Interview-Pr Mariatou Koné (DG du PNCS) : « L’indemnisation des victimes commencera par ceux qui ont perdu des parents »

0
5

Abidjan, 15 juil (AIP) – Dans une interview accordée à l’AIP, la présidente du Programme national de cohésion sociale, Pr Koné Mariatou, fait le bilan de ses activités et promet le début de l’indemnisation des victimes par ceux ayant perdu des parents.

Mme La Directrice générale, l’opération de recensement des victimes devrait prendre fin le 30 juin. A ce jour, l’opération a-t-elle réellement pris fin ? Combien de victimes ont pu être recensées à cette occasion ?

Je vous remercie. Effectivement, la Commission nationale pour la réconciliation et l’indemnisation des victimes (CONARIV) a lancé un message, disant que les opérations de recensement devraient prendre fin le 30 juin. Effectivement, ce n’est pas qu’il n’y a plus de victimes, mais depuis le 30 juin, les opérations se sont arrêtées. La question sous-jacente, c’est combien de personnes ont été recensées ? Je dois vous avouer qu’à ce jour, il est difficile de produire un chiffre fiable. Dans la mesure où le recensement s’est opéré sur l’ensemble du territoire national, Il faut que les derniers chiffres remontent. Et puis, les associations de victimes ont procédé à des recensements. Le Programme national de cohésion sociale a reçu des victimes. Donc, nous avons recensé des victimes. La CONARIV dans ses démembrements au niveau national, a aussi recensé des victimes.
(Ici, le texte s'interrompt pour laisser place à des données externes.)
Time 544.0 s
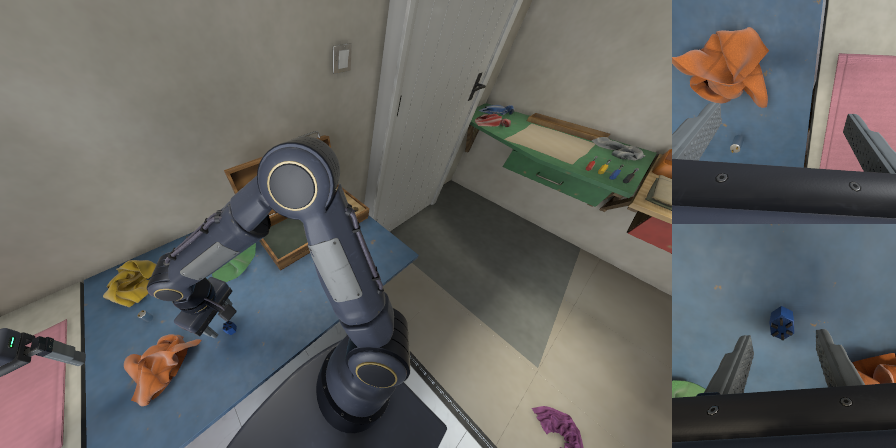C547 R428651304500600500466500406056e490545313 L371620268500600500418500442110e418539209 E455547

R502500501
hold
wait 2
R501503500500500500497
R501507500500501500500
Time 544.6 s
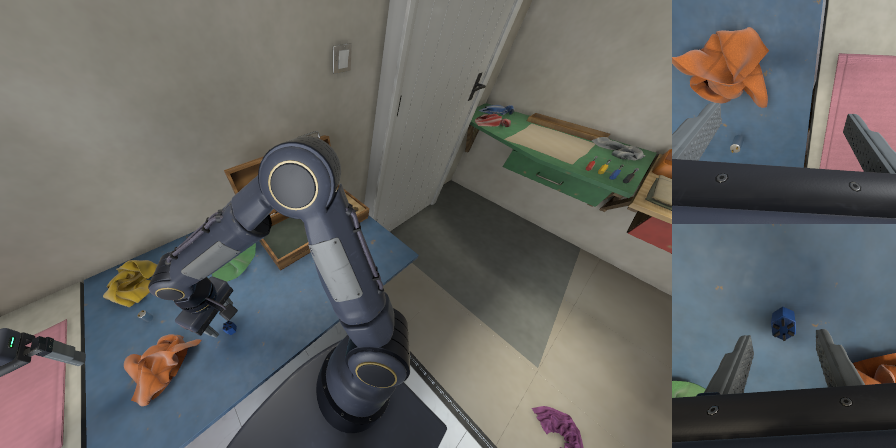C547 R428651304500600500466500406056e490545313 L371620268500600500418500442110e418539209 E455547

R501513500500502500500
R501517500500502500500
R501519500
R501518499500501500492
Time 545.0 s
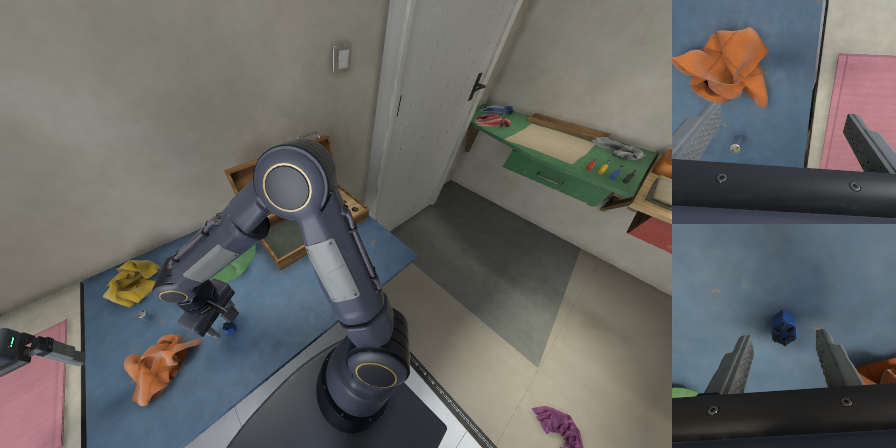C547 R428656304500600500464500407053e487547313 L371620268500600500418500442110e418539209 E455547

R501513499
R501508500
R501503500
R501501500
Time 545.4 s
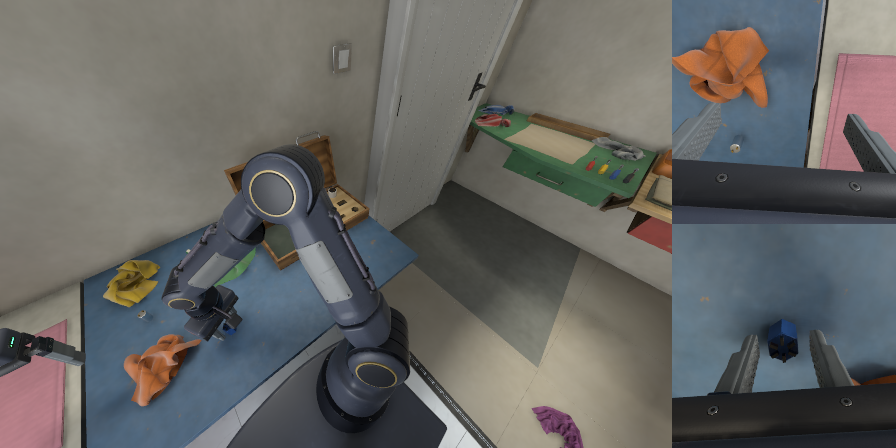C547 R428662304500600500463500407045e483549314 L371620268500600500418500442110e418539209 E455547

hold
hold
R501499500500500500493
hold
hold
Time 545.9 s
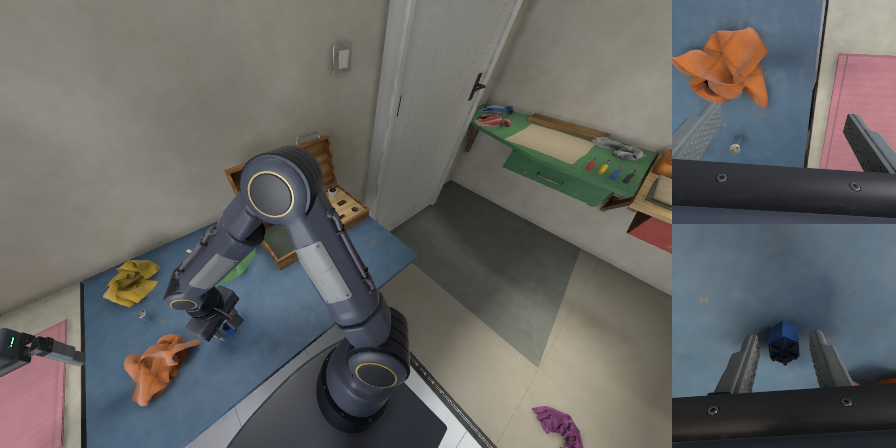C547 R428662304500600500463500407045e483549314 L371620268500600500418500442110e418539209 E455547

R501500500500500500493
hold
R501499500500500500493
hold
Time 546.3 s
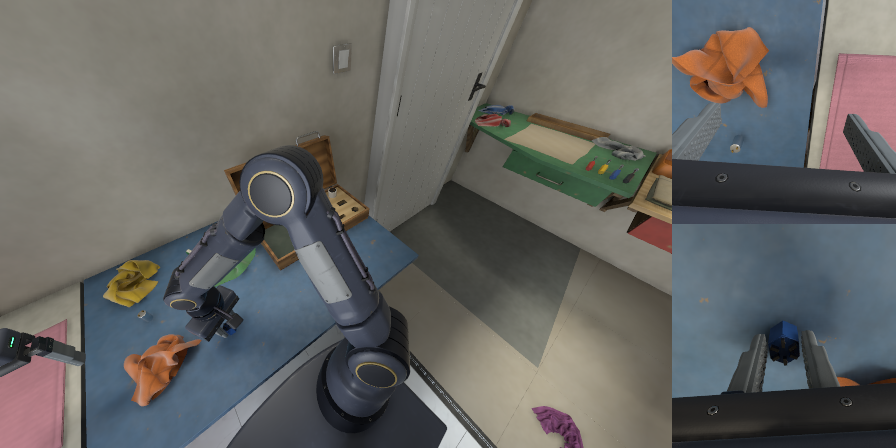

Sans compter qu’il y a des organisations de la société civile  qui détiennent des listes de victimes, ainsi que la CDVR qui, en son temps, avait recensé des victimes.

La Cellule spéciale d’enquête et d’instruction avait reçu des victimes. La Commission nationale d’enquête avait également reçu des victimes. La Chambre de commerce et d’industrie, parce que souvent on parle de personnes physiques, mais il y a aussi les personnes morales, les entreprises, etc. Il y a donc plusieurs listes de victimes qui sont à consolider. C’est-à-dire que nous devons mettre toutes ces listes ensemble, tous ceux qui détiennent une liste, y compris les agents du Système des Nations Unies. Nous devons centraliser toutes ces listes, pour que nous puissions dire qu’aujourd’hui, nous avons tel nombre de victimes.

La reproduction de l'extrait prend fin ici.